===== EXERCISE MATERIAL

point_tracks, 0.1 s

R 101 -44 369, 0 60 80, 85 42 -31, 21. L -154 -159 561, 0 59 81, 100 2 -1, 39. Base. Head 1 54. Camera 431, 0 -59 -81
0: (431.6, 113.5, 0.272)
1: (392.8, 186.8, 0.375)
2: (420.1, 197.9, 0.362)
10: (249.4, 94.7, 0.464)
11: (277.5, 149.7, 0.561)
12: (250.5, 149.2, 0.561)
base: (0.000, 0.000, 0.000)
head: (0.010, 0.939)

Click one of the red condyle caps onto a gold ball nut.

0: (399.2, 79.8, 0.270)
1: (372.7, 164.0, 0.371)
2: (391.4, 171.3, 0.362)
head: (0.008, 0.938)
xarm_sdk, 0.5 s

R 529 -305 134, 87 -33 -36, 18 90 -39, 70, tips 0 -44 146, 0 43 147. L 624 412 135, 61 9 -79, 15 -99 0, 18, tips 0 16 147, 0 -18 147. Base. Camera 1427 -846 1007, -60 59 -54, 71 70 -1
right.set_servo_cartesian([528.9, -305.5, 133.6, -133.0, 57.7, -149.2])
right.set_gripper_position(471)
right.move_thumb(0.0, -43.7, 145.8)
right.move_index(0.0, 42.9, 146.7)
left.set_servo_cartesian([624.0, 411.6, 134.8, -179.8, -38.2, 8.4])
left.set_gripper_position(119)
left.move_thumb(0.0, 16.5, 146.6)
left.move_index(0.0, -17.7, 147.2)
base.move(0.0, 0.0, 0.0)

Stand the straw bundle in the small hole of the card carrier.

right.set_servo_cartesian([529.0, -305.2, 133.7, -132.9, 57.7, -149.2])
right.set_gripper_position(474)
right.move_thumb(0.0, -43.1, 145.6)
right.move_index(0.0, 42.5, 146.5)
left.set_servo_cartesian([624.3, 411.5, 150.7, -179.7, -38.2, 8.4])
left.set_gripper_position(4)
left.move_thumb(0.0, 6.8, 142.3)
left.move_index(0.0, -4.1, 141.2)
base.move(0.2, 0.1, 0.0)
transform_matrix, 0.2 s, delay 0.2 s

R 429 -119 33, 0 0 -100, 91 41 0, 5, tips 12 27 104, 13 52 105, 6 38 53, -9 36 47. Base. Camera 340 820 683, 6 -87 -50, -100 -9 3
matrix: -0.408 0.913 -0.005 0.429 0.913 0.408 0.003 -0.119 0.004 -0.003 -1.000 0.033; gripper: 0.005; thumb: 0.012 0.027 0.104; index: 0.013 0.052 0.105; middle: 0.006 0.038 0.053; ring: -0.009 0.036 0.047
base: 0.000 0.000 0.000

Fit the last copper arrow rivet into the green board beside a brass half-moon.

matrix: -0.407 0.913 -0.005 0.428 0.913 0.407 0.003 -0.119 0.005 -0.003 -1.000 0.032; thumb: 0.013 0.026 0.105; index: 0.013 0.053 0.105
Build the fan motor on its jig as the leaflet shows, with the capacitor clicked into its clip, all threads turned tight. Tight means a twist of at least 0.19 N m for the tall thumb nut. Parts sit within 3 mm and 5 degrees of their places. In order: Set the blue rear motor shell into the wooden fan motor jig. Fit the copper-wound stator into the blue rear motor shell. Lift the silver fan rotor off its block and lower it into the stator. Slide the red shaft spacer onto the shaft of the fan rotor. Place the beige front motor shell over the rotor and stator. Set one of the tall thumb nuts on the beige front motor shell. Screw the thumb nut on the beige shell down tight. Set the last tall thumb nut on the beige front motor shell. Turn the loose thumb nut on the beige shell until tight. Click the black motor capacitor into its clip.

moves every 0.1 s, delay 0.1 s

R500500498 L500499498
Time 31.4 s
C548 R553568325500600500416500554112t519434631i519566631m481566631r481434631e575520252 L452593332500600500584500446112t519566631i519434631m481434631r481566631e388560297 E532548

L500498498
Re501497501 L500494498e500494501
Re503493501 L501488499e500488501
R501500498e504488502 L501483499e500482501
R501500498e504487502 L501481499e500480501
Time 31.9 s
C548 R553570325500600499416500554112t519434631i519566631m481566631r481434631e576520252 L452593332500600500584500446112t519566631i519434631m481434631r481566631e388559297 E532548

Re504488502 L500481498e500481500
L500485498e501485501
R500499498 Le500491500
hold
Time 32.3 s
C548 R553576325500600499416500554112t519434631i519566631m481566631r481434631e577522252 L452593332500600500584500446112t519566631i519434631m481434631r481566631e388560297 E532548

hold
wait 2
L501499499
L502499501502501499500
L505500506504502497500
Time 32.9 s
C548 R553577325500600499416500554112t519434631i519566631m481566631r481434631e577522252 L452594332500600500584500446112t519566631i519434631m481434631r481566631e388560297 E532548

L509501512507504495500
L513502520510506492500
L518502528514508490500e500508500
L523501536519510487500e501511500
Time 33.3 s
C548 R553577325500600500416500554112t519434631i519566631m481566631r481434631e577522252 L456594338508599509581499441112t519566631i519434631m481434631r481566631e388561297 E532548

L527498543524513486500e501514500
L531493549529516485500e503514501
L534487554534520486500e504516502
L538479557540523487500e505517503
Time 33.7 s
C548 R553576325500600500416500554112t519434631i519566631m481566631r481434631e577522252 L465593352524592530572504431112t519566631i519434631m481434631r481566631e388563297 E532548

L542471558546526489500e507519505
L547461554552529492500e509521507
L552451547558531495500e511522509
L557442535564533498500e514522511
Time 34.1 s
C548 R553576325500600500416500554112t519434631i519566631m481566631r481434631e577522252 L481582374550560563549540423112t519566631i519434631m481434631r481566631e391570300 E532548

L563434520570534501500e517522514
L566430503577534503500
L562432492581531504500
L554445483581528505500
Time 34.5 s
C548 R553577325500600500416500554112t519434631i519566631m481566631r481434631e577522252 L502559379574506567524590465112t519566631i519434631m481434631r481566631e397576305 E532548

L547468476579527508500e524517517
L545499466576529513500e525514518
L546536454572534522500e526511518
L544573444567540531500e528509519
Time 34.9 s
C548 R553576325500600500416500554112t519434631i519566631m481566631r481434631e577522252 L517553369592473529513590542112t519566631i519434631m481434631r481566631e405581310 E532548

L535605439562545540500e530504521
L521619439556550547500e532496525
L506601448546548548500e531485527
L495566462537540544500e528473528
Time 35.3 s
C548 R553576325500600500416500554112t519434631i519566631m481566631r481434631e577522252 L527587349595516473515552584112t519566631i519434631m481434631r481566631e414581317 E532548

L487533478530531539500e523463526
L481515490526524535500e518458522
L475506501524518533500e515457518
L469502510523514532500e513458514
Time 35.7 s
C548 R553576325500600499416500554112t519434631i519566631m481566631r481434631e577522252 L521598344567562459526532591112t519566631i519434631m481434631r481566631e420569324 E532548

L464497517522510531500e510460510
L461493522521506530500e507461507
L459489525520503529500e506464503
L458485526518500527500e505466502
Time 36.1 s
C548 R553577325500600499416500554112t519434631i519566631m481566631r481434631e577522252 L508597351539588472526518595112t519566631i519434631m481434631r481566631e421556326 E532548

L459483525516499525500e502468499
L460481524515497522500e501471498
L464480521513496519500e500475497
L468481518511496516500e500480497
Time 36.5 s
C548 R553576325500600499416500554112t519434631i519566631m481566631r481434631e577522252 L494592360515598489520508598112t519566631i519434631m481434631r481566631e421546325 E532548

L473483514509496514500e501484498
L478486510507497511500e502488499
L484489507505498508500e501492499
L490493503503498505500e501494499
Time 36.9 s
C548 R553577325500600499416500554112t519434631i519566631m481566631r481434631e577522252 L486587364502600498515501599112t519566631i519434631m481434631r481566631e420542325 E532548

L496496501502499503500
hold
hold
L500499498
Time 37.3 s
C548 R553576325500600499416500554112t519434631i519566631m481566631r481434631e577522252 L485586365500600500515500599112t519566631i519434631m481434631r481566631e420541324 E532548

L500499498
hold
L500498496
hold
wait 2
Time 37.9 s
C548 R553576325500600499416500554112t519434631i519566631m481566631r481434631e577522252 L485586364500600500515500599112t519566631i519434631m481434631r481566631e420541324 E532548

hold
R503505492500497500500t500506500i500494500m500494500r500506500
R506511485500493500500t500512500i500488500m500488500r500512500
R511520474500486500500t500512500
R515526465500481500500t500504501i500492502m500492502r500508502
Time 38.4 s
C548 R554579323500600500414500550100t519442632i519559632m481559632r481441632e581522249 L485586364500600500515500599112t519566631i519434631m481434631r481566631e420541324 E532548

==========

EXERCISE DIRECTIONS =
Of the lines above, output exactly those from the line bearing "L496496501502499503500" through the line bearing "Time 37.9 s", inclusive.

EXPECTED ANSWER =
L496496501502499503500
hold
hold
L500499498
Time 37.3 s
C548 R553576325500600499416500554112t519434631i519566631m481566631r481434631e577522252 L485586365500600500515500599112t519566631i519434631m481434631r481566631e420541324 E532548

L500499498
hold
L500498496
hold
wait 2
Time 37.9 s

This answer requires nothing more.